According to Macro-economist and co-founder of the Center for Economic and Policy Research, Dean Baker - It is often believed that wars and increases in military spending are good for the economy. However, most economic models show that military spending diverts resources from productive uses such as consumption and investment, and ultimately slows economic growth and reduces employment.
If we look at the more recent history of wars around the world, it is possible to see an indirect effect on the South African economy. Werner Gerber, an Audit Manager at BDO South Africa highlights some examples of global events and how they have effected South Africa’s economy, while offering insights into what we may be facing in the very near future.
According to Gerber, with the current state of affairs in Syria and the rise of ISIS we may very well be on the brink of the next major war. A possible war in Syria will most probably also include major economic powers such as Russia, which did not form part of the 2001 to 2006 civil unrest and US conflicts.
“Combined with the current drought and political situation, the effects of this potential war will be catastrophic for the South African economy,” warns Gerber. “We may well be on the brink of a recession and this could very well push us over the cliff into the ocean.”
“We will most definitely need to plan ahead for this. We need to build life rafts for when we go over that cliff and that is where consultants such as BDO come into play. BDO has the knowledge and experience to build financial life rafts that could withstand the impending stormy seas of recession,” says Gerber.
“The United States and the European Union are two of South Africa’s most important trading partners. From the two graphs below we can clearly see a direct correlation between the value of South African exports and the value of European Union (EU) and the United States of America’s (USA) imports.”
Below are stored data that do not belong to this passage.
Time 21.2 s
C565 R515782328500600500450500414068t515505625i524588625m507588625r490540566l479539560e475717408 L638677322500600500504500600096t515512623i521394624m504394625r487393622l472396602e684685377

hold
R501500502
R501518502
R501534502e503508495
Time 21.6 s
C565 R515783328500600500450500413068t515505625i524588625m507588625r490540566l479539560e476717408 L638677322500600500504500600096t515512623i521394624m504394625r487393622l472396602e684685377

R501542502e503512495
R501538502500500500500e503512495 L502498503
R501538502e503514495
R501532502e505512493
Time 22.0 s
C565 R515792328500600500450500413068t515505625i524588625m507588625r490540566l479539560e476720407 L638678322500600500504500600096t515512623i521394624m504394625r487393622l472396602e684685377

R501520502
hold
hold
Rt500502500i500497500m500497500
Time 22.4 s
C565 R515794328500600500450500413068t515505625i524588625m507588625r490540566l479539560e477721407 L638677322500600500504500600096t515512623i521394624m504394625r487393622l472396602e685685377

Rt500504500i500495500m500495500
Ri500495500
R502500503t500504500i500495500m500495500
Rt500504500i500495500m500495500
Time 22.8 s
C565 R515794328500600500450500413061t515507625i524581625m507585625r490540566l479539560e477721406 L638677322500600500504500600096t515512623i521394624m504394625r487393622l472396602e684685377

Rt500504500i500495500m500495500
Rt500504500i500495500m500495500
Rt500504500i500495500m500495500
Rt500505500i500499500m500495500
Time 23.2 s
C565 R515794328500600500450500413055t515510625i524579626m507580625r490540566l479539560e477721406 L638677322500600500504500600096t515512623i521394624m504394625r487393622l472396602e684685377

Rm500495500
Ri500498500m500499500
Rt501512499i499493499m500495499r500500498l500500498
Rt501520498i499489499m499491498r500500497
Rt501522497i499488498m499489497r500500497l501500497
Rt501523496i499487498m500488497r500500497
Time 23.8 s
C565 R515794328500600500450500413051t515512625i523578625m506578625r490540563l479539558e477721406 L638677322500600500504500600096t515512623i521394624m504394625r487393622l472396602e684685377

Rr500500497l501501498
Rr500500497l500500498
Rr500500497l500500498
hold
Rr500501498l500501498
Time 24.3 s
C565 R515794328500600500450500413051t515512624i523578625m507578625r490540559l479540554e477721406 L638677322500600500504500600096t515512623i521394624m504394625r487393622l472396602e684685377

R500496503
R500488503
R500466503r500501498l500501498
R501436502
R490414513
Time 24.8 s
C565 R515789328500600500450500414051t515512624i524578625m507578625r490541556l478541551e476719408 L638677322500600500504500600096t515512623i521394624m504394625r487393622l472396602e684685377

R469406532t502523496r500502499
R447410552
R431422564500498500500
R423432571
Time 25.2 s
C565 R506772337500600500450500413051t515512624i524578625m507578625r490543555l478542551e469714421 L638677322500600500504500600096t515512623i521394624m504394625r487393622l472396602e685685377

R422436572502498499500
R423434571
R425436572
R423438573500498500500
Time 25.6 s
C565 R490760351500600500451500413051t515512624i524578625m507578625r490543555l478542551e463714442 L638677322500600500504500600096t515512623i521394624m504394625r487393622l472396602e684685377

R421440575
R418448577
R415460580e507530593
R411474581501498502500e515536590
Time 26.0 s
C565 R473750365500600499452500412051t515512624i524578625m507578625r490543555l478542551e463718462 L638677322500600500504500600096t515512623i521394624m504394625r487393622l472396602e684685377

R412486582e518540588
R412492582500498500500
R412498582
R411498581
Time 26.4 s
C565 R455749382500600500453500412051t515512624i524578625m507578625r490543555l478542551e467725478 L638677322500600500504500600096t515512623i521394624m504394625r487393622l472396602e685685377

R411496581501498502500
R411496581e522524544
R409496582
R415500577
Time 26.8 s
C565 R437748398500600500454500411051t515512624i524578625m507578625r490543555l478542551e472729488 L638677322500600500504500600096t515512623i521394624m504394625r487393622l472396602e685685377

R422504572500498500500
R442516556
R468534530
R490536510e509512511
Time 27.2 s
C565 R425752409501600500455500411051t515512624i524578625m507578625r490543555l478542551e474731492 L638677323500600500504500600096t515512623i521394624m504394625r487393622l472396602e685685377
“It is also possible to link certain global events to certain distinctive trends in these graphs,” says Gerber. “We can clearly see a downward trend from 2001 to 2004. The reason for this is the terrorist attacks of September 11th 2001 and the consequent Second Gulf War.”
“Both the US and key members of the EU were involved in the fight against the Taliban and the liberation of Iraq and during this time huge amounts of resources went into the respective war machines. It is important to note that a combination of the global recession and massive military expenditure were the reasons for the massive negative trends from 2008 to 2010.”
US imports vs South African exports 1999 to 2016
European Union imports vs South African exports 1999 to 2016:
“If you take the below graph showing the United States’ defence expenditure, and compare it with the above two which show the dip in South African imports, we can see that it would be possible to draw a direct comparison between the imports of these economic players and the increase in military expenditure,” says Gerber.
Graph by W Gerber, info from the US Office Management and Budget
Gerber goes on to compare South African exports with the terrorism index of certain countries.
The Global Terrorism Index (GTI) is an attempt to systematically rank the nations of the world according to terrorist activity. The index combines a number of factors associated with terrorist attacks to build an explicit picture of the impact of terrorism over a 10-year period, illustrating trends, and providing a data series for analysis by researchers and policymakers.
From this we can see that every time that there is an increase in the terrorism index of the US, there is a decrease in South African exports, another contributing factor to the poor state of our economy.